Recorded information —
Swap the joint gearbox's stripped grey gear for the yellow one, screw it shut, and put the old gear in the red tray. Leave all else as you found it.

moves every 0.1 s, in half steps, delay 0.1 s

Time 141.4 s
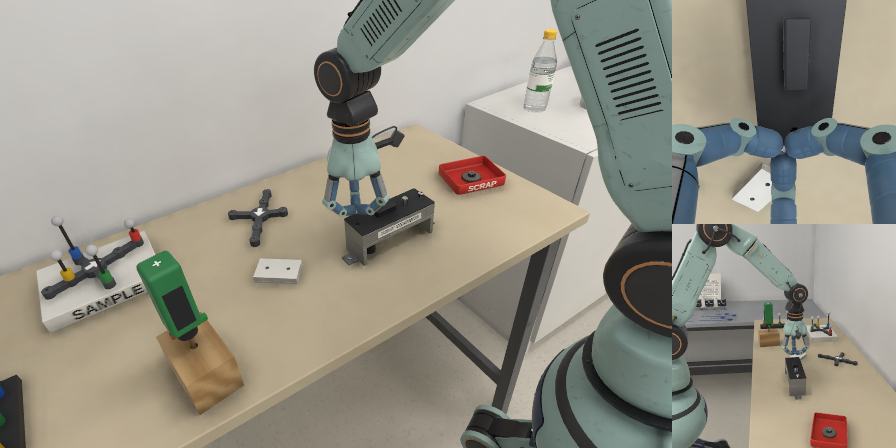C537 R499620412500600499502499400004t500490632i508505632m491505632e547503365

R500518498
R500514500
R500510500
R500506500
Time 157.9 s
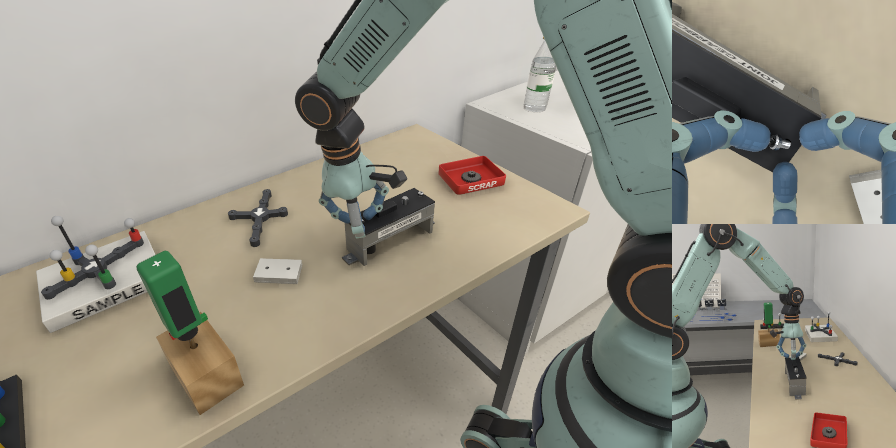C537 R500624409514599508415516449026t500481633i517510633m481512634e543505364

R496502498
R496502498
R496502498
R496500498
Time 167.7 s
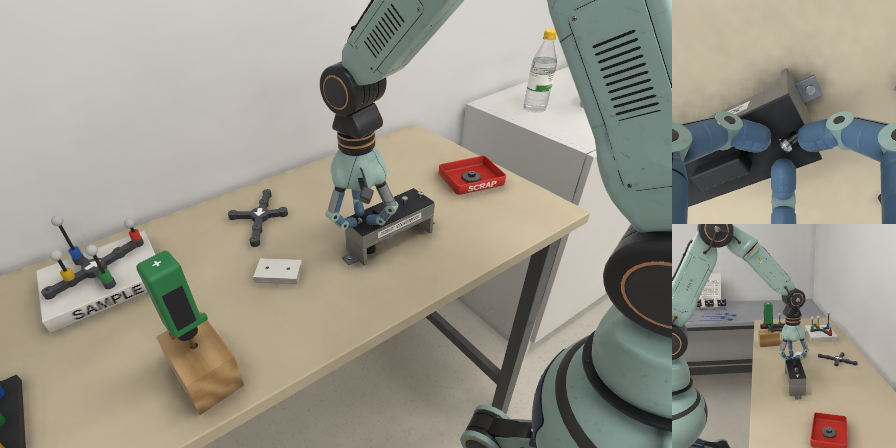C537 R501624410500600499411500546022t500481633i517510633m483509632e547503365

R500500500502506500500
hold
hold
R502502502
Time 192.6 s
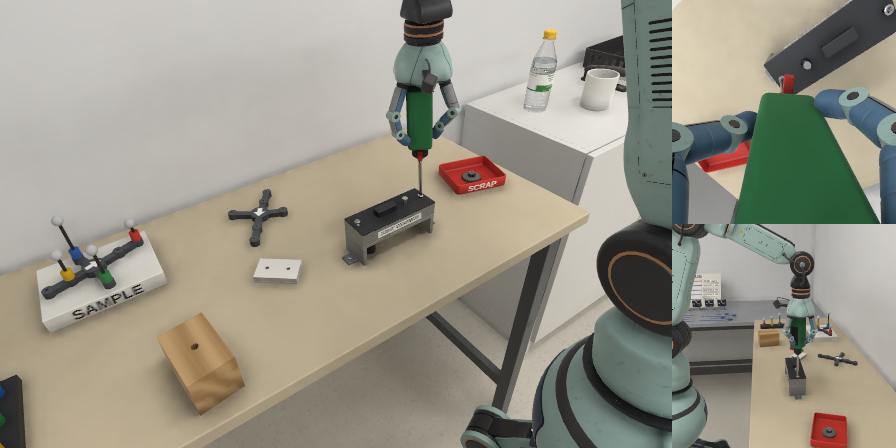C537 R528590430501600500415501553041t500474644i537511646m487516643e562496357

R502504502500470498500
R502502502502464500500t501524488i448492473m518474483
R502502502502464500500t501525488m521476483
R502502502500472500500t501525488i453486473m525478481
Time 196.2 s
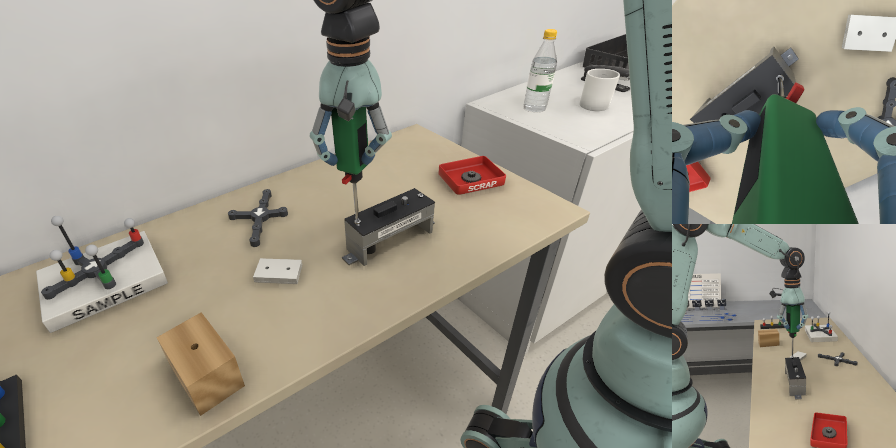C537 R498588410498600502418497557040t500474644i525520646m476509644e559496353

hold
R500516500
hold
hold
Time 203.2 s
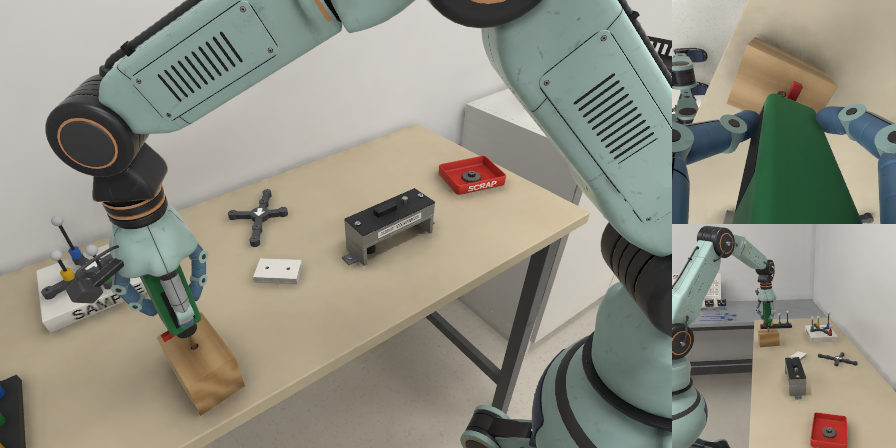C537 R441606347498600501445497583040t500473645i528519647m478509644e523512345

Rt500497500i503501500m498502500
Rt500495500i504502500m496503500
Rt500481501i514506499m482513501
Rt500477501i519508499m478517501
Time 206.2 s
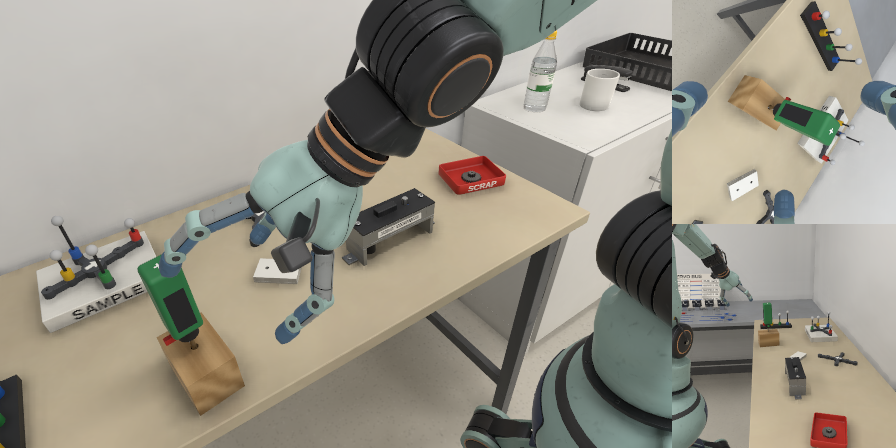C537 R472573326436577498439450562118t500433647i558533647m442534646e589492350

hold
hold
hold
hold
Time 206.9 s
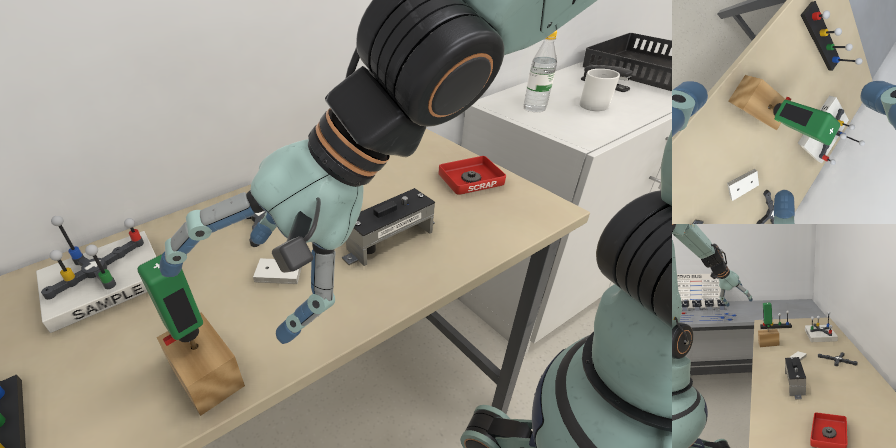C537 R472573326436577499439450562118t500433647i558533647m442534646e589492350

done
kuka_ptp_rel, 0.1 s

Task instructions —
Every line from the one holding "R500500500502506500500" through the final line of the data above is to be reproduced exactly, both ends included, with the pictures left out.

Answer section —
R500500500502506500500
hold
hold
R502502502
Time 192.6 s
C537 R528590430501600500415501553041t500474644i537511646m487516643e562496357

R502504502500470498500
R502502502502464500500t501524488i448492473m518474483
R502502502502464500500t501525488m521476483
R502502502500472500500t501525488i453486473m525478481
Time 196.2 s
C537 R498588410498600502418497557040t500474644i525520646m476509644e559496353

hold
R500516500
hold
hold
Time 203.2 s
C537 R441606347498600501445497583040t500473645i528519647m478509644e523512345

Rt500497500i503501500m498502500
Rt500495500i504502500m496503500
Rt500481501i514506499m482513501
Rt500477501i519508499m478517501
Time 206.2 s
C537 R472573326436577498439450562118t500433647i558533647m442534646e589492350

hold
hold
hold
hold
Time 206.9 s
C537 R472573326436577499439450562118t500433647i558533647m442534646e589492350

done
kuka_ptp_rel, 0.1 s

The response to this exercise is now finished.